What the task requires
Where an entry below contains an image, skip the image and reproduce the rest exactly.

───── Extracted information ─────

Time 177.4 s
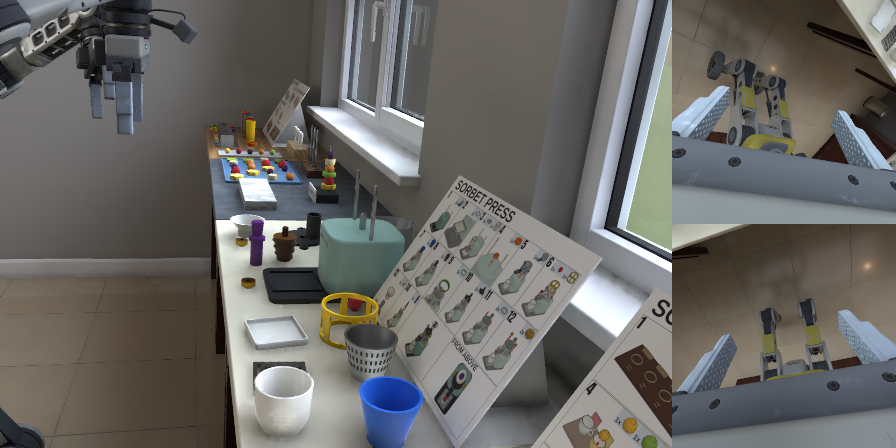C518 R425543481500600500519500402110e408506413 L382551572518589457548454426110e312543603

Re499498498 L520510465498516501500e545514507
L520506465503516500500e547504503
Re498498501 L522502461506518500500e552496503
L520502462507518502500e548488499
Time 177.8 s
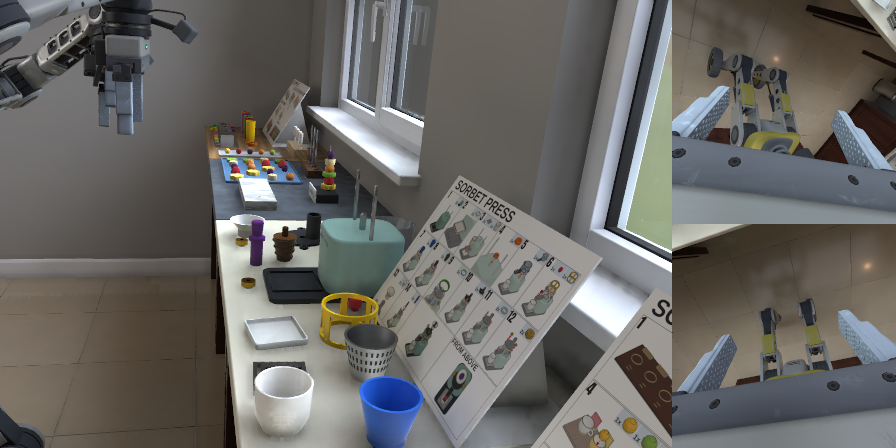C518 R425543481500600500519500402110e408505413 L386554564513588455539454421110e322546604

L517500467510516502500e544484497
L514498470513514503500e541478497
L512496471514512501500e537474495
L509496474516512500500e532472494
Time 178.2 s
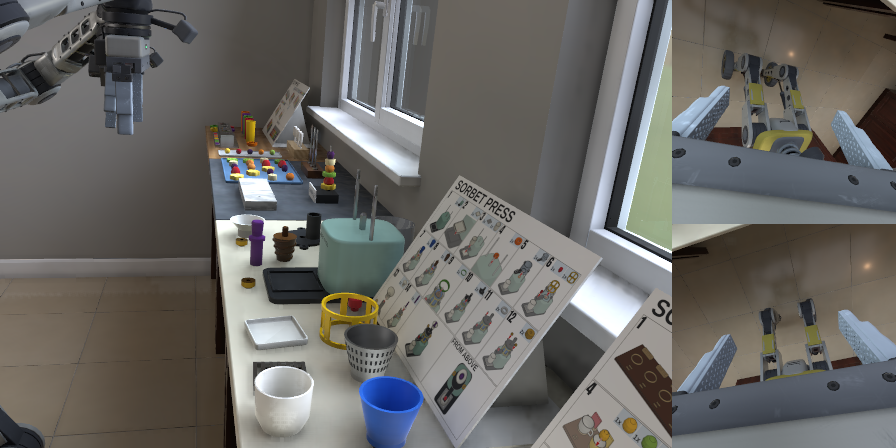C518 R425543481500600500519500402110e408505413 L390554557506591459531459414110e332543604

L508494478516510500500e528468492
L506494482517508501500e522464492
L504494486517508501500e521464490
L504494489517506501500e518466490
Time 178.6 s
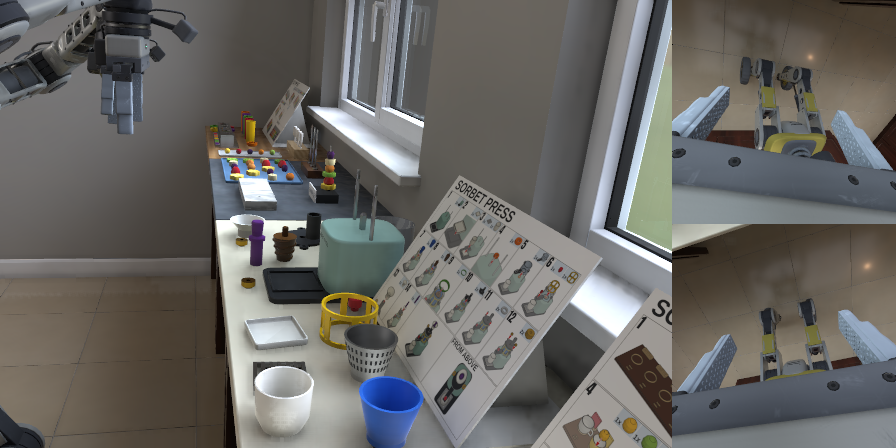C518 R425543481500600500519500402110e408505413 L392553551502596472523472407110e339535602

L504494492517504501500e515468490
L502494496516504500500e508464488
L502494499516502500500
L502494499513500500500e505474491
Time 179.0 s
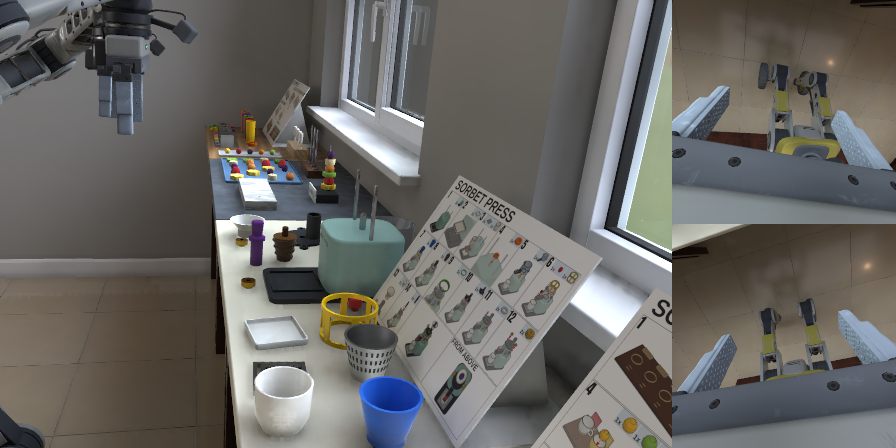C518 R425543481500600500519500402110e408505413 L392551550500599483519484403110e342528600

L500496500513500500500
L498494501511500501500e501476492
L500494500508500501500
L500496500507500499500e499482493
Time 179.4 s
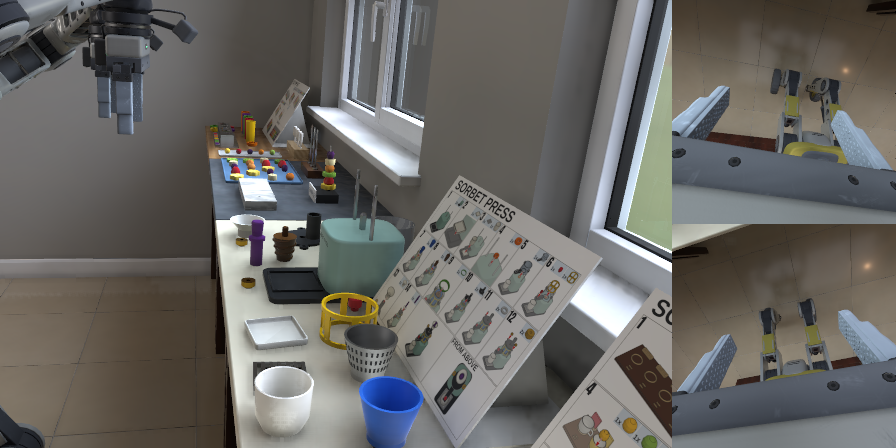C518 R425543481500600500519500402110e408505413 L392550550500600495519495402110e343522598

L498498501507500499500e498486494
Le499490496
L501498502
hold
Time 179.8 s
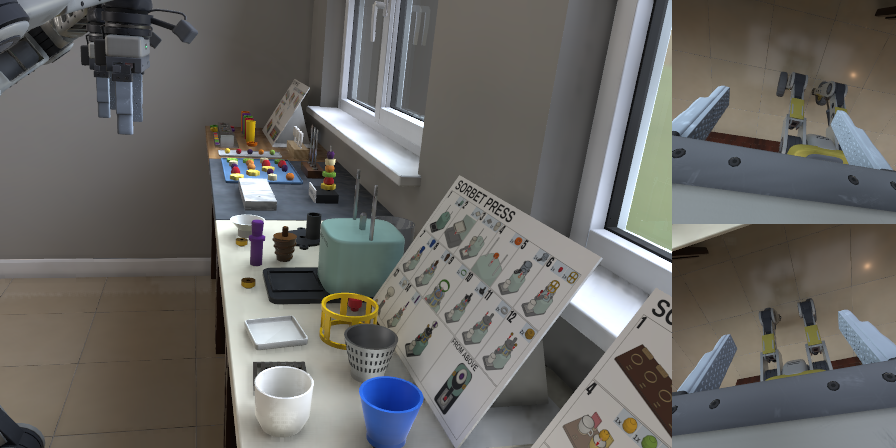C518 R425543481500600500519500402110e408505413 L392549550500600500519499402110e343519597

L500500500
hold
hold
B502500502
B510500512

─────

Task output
Time 177.4 s
C518 R425543481500600500519500402110e408506413 L382551572518589457548454426110e312543603

Re499498498 L520510465498516501500e545514507
L520506465503516500500e547504503
Re498498501 L522502461506518500500e552496503
L520502462507518502500e548488499
Time 177.8 s
C518 R425543481500600500519500402110e408505413 L386554564513588455539454421110e322546604

L517500467510516502500e544484497
L514498470513514503500e541478497
L512496471514512501500e537474495
L509496474516512500500e532472494
Time 178.2 s
C518 R425543481500600500519500402110e408505413 L390554557506591459531459414110e332543604

L508494478516510500500e528468492
L506494482517508501500e522464492
L504494486517508501500e521464490
L504494489517506501500e518466490
Time 178.6 s
C518 R425543481500600500519500402110e408505413 L392553551502596472523472407110e339535602

L504494492517504501500e515468490
L502494496516504500500e508464488
L502494499516502500500
L502494499513500500500e505474491
Time 179.0 s
C518 R425543481500600500519500402110e408505413 L392551550500599483519484403110e342528600

L500496500513500500500
L498494501511500501500e501476492
L500494500508500501500
L500496500507500499500e499482493
Time 179.4 s
C518 R425543481500600500519500402110e408505413 L392550550500600495519495402110e343522598

L498498501507500499500e498486494
Le499490496
L501498502
hold
Time 179.8 s
C518 R425543481500600500519500402110e408505413 L392549550500600500519499402110e343519597

L500500500
hold
hold
B502500502
B510500512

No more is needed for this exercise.